La guerre de clans au Congo-Brazzaville, pays dominé par le géant pétrolier Elf(2), s'inscrit dans ce contexte. A l'époque du régime "marxiste-léniniste" autoproclamé de Denis Sassou-Nguesso(3), de 1979 à 1992, Elf avançait les déficits du trésor public et les salaires des fonctionnaires, en échange de droits pétroliers jusque l'an 2000.
En 1992, le président élu a conclu de semblables accords avec la compagnie américaine Occidental Petroleum, ce qui a donné lieu à de fortes tensions. Par la suite, Agip, Shell, OXY, Chevron et Exxon ont conclu des concessions d'exploration.
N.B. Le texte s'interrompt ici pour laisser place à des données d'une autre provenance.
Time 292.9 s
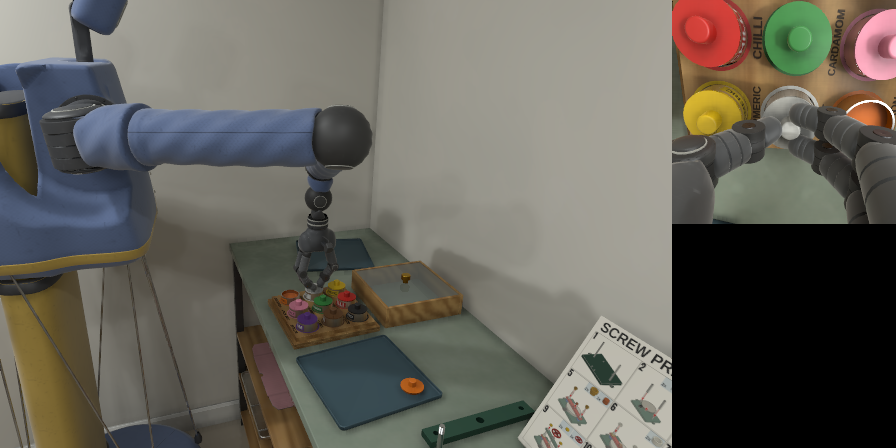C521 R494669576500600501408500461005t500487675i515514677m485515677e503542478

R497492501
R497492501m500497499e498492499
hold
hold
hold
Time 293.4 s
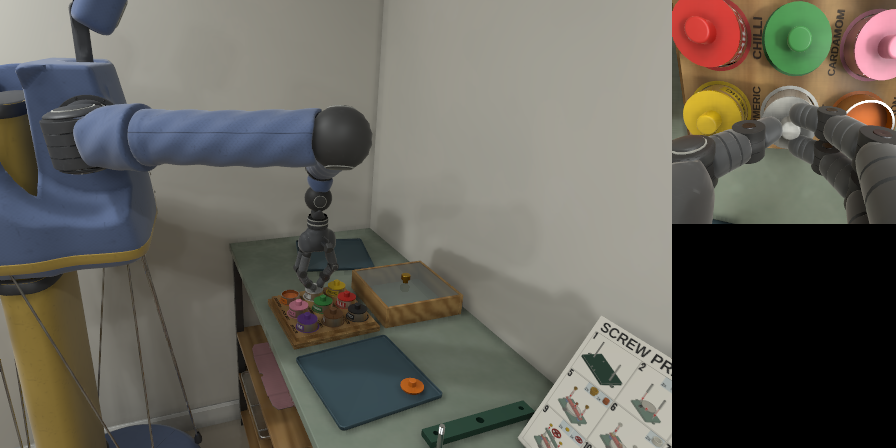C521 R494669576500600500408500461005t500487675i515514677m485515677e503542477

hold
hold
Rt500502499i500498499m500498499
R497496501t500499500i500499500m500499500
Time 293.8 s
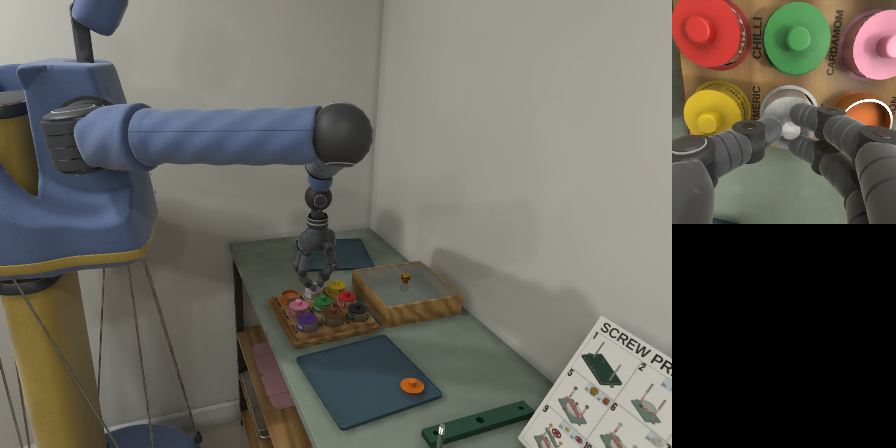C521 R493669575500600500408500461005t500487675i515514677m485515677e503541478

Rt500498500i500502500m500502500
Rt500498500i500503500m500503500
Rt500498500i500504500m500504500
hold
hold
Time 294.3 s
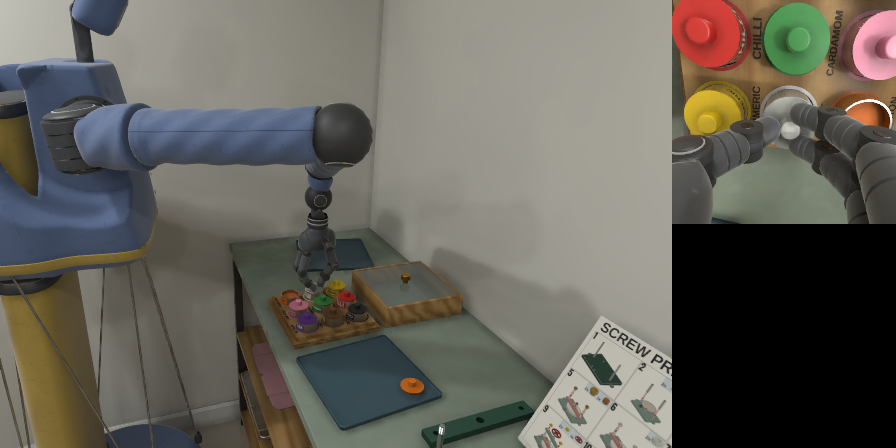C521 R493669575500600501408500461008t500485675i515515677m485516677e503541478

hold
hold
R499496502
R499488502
Alors que des élections étaient prévues le 27 juillet de cette année, de cette année, des milices privés (les "cobras" de Sassou-Nguesso et les "zoulous" du président élu Lissouba) s'affrontent depuis le 5 mai dans la capitale. Après l'évacuation de 6.000 Occidentaux par des légionnaires et paras français, Paris s'efforce d'éviter une intervention militaire directe.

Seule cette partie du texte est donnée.